Another factor for consideration is that sertindole does display sexual side effects, producing decreased ejaculatory volume in more than 20% of men.35 That said, other antipsychotics (eg, risperidone, thioridazine) have also been demonstrated to produce sexual side effects,97,98 and the rate of sertindole discontinuation because of decreased ejaculatory volume was only 3%.35 Thus, although this effect is notable given the incidence rate, it does not appear to represent a barrier to treatment, and it is unclear as to whether it constitutes a problematic side effect at a practical level.

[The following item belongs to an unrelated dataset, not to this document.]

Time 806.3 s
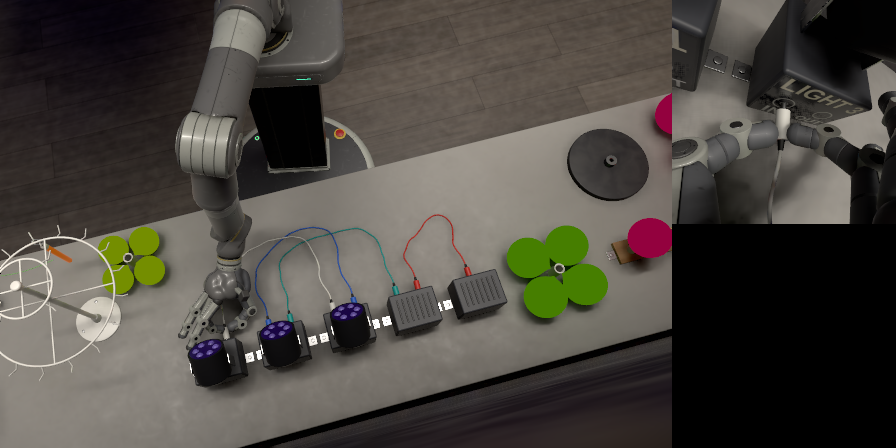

Finally, there are 2 main considerations that may limit utilization of sertindole. First and foremost, sertindole is contraindicated for any patients with significant cardiovascular disease or existing QT prolongation issues. One of the key requirements for the reintroduction of sertindole to the European market was mandatory ECG monitoring both before and during treatment. Thus, in a fashion similar to monitoring clozapine patients for the development of agranulocytosis, monitoring sertindole patients may represent an additional treatment burden and concern for both the patient and the treatment team. Moreover, these criteria likely disproportionately impact older patients, individuals with comorbid cardiovascular risk factors, and those taking multiple medications. Thus, the pool of patients most likely to benefit from sertindole may be smaller than for other atypical antipsychotics. Regardless, thorough screening and continued monitoring of sertindole patients are a necessity.
Second, there is a paucity of data comparing sertindole to a range of other atypical antipsychotics. Much of the literature to this point has drawn mostly favorable comparisons to haloperidol and risperidone, and although the superior efficacy vs haloperidol is not surprising, the favorable outcomes vs risperidone are very encouraging. However, robust comparison with other atypicals (eg, clozapine, olanzapine, quetiapine, aripiprazole) is warranted. Although preclinical and clinical data collected to date are encouraging (eg, sertindole appears to have a superior efficacy profile related to cognition, weight gain, and PANSS), it is only with more complete comparative effectiveness testing vs both placebo and multiple alternative atypical treatment regimens120 that the true effectiveness of sertindole in therapy can be elucidated.
The authors report no conflicts of interest in this work.